Sign up to save your podcasts
Or


If you’ve ever had a moment where, for a split second, you remembered who you really are? That’s the divine spark. Not your “to-do list self”, nor the roles you play, but the part of you that feels ancient, luminous, and plugged into everything?
I just had one of those flashes, so let me tell you the story.
People use the word spark in all kinds of ways, energy, life force, soul fire. Many meditations invite you to picture a divine spark in the heart. Recently I found myself wondering, where did that image even come from? Who started talking about the spark like that?
Minutes later I flopped onto the couch, opened YouTube, and clicked a video from Ellie Dreams Down Under, who has a fabulous playlist on the Gnostic gospels. And what was she talking about? The spark. What it means and how it shows up in the Gnostic texts. The timing made me laugh.
(For more about Gospels, check out this episode about the Gospel of Mary -it’s about Mary Magdelene)
When things line up like that, I take it as a wink from the Universe. For me, that’s a moment of plugging into something bigger than my personality. It feels like a reminder that I’m part of something larger.
Sometimes those reminders are gentle, like a video. Other times they’re not subtle at all. A health crisis, an accident, a loss. Something cracks open ordinary life and there’s a fierce knowing, I am more than this physical form.
You can trace the idea of a spark through many traditions, but today I want to focus on one text, the Gospel of Truth. It’s a mystical early Christian writing with a lot to say about forgetting, remembering, and that flash of recognition we’re calling the spark.
This isn’t a sermon but an esoteric deep dive into what the spark means and how it might be moving in your life.
The text was discovered in 1945 at Nag Hammadi in Egypt, part of a buried library of early Christian writings sealed in jars for centuries.
It’s usually connected to the Valentinians, a 2nd century mystical Christian group who cared less about believing the right thing and more about remembering where you come from.
When I first read it, I’ll be honest, some of the biblical language felt dense. Some of it made me roll my eyes. So I’m going to switch out modern words for what I consider the offensive words. I’ll explain as I go.
Belief is information you’ve been told. Gnosis, the word the Gnostics used, means inner knowing. It’s that moment when something wakes up and you think, “Oh. I know this. I’ve always known this.”
One scholar sums it up like this, “I come from God, I share God’s essence, I will return to God.” That’s the heartbeat of this text.
According to this story, humanity has fallen into ignorance and forgetfulness of the Divine Source. The gospel uses the word Father. I prefer Source or Universe. Ignorance is personified as Error. Error is described like a fog, even a nightmare we’re living inside.
Then Christ appears. He’s not someone balancing a cosmic spreadsheet of sins, but a teacher and revealer. His role is to dissolve ignorance through direct knowing of Source.

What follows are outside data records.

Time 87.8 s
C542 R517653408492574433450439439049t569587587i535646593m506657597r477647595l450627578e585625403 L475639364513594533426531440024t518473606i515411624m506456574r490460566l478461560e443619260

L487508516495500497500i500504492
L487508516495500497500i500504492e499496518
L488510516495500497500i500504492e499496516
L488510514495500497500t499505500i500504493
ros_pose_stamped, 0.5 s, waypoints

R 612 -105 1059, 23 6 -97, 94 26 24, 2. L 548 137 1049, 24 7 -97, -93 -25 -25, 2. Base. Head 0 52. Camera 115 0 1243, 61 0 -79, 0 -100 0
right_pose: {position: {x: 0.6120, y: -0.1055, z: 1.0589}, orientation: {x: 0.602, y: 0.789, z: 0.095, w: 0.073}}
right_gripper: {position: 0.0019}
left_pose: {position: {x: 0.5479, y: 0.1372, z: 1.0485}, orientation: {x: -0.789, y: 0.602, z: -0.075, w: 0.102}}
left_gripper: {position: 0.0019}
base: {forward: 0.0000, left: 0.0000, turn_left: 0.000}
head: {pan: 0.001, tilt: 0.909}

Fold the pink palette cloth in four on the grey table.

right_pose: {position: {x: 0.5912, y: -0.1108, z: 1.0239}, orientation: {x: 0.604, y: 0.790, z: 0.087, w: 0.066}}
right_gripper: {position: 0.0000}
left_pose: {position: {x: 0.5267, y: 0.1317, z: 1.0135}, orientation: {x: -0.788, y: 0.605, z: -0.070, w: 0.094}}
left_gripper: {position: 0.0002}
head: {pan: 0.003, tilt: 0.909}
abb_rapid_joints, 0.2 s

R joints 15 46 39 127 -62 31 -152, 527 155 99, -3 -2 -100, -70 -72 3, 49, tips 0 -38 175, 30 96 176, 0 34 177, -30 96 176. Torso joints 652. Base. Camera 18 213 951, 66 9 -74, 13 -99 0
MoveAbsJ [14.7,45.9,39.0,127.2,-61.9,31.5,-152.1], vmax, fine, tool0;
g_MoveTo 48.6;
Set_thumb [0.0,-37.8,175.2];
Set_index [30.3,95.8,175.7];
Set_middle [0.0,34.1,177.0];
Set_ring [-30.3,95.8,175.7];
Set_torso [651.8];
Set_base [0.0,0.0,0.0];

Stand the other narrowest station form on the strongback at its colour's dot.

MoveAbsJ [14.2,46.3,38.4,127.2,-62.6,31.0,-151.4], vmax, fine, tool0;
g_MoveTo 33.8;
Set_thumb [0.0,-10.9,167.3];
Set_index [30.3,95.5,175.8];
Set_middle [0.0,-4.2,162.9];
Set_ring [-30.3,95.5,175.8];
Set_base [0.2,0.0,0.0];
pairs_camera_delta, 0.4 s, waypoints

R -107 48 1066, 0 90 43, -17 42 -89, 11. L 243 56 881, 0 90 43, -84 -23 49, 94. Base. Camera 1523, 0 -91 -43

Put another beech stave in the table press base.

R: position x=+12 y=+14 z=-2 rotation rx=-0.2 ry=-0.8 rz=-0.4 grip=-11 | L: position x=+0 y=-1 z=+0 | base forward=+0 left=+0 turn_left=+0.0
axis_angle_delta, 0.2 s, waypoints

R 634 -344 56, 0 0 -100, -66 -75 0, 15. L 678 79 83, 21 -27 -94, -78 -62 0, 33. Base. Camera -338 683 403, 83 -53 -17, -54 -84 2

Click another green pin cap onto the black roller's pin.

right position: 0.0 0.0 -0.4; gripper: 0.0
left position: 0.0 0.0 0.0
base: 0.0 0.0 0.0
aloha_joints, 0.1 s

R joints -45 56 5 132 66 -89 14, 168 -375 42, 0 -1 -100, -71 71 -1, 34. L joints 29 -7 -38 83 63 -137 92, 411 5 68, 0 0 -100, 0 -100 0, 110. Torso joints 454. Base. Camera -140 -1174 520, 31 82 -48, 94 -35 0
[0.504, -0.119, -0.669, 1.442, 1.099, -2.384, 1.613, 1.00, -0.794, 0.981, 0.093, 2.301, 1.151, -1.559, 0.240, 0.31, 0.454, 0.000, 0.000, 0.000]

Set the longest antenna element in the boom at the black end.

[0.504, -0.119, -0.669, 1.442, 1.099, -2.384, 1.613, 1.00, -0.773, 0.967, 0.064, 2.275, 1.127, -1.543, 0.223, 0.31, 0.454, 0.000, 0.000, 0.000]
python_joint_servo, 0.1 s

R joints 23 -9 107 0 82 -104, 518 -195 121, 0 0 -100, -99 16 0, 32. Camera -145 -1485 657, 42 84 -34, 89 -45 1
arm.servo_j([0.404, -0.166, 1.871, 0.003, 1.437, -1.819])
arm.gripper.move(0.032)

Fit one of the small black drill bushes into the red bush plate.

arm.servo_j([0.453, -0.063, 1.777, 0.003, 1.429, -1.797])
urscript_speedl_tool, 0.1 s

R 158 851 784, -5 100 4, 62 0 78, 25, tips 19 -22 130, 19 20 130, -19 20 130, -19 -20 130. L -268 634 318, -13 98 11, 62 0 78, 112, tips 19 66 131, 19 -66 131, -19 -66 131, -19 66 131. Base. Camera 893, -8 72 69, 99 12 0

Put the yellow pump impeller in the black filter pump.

From this perspective, salvation isn’t about punishment. It’s about awakening and remembering where you came from and what’s real. That flash of, “Oh. I remember.” That’s the spark.
It’s the instant your everyday personality glimpses the deeper self that has never been separated from the Divine. You could even think of intuition as one way the spark activates. That persistent inner knowing that recognizes truth when it hears it.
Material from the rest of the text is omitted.